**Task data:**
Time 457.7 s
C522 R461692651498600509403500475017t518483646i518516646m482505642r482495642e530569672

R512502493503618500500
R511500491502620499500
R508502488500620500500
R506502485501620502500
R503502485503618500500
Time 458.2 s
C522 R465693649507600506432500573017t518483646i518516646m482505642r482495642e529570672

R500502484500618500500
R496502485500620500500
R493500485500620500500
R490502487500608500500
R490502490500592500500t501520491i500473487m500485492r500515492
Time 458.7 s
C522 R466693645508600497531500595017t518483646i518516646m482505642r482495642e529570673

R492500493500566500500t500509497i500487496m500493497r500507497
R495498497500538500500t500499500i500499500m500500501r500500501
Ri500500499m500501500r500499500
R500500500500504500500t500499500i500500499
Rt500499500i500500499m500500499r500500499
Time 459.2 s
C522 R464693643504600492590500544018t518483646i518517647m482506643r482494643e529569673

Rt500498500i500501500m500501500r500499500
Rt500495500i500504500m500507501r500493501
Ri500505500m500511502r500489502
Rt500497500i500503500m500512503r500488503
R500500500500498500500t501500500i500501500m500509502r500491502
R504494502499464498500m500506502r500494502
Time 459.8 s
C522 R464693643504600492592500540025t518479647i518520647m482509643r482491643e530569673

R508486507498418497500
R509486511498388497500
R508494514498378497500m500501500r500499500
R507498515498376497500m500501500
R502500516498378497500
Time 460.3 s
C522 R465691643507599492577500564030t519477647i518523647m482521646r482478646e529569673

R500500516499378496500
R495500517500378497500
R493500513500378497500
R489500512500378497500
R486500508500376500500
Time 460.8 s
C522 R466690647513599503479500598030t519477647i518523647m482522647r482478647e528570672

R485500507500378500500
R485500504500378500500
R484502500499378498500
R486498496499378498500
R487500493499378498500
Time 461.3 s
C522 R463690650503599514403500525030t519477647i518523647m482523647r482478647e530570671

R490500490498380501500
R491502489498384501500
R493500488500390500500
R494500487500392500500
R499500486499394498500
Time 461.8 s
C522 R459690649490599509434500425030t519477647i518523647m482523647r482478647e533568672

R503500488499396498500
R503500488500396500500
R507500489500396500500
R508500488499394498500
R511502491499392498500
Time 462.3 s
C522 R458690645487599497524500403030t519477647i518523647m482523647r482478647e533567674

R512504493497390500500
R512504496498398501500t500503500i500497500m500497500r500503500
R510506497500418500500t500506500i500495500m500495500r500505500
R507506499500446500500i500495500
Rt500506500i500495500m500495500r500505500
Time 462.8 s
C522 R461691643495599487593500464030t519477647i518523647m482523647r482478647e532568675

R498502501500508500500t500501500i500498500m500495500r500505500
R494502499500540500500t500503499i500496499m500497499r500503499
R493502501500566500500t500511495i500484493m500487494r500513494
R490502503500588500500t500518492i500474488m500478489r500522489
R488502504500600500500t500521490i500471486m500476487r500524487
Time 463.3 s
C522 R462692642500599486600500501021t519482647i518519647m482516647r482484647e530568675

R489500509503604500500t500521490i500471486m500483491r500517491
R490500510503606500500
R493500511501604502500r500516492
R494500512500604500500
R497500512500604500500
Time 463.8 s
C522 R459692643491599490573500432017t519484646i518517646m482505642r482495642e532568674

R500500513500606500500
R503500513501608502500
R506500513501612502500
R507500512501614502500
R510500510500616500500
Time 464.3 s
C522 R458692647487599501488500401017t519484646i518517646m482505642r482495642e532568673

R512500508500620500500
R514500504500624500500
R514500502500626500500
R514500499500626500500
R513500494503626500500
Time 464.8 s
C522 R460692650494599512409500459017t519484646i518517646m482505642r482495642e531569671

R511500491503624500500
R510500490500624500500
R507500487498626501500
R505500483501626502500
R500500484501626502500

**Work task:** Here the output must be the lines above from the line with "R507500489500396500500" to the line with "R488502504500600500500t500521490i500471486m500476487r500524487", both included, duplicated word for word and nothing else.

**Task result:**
R507500489500396500500
R508500488499394498500
R511502491499392498500
Time 462.3 s
C522 R458690645487599497524500403030t519477647i518523647m482523647r482478647e533567674

R512504493497390500500
R512504496498398501500t500503500i500497500m500497500r500503500
R510506497500418500500t500506500i500495500m500495500r500505500
R507506499500446500500i500495500
Rt500506500i500495500m500495500r500505500
Time 462.8 s
C522 R461691643495599487593500464030t519477647i518523647m482523647r482478647e532568675

R498502501500508500500t500501500i500498500m500495500r500505500
R494502499500540500500t500503499i500496499m500497499r500503499
R493502501500566500500t500511495i500484493m500487494r500513494
R490502503500588500500t500518492i500474488m500478489r500522489
R488502504500600500500t500521490i500471486m500476487r500524487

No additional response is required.